Reporting of suspected adverse reactions
Reporting suspected adverse reactions after authorisation of the medicinal product is important. It allows continued monitoring of the benefit/risk balance of the medicinal product. Healthcare professionals are asked to report any suspected adverse reactions via the Yellow Card Scheme, website: www.mhra.gov.uk/yellowcard, or search for MHRA Yellow Card in the Google Play or Apple App Store.
4.9 Overdose
Acute experience in animals:
Single oral doses of mesalazine of up to 5g/kg in pigs or a single intravenous dose of mesalazine at 920mg/kg in rats were not lethal.
Human experience:
There are rare data on overdosage (e.g. intended suicide with high oral doses of mesalazine), which do not indicate renal or hepatic toxicity.
Management of overdose:
There is no specific antidote and the treatment is symptomatic and supportive.

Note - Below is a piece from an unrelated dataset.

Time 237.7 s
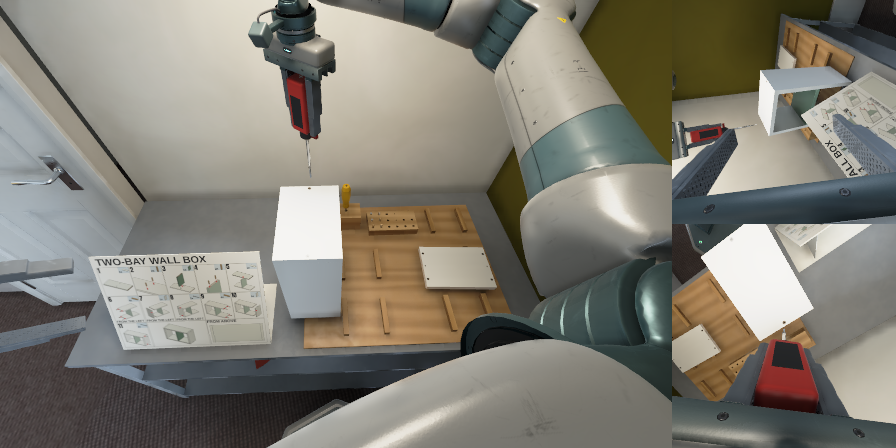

The treatment at hospital includes close monitoring of renal function.
5. PHARMACOLOGICAL PROPERTIES
5.1 Pharmacodynamic properties
Pharmacotherapeutic group: Intestinal anti-inflammatory agents.
Mechanism of action and pharmacodynamic effects:
Mesalazine is recognised as the active moiety of sulphasalazine in the treatment of ulcerative colitis. It is thought to act locally on the gut wall in inflammatory bowel disease, although its precise mechanism of action has not been fully elucidated.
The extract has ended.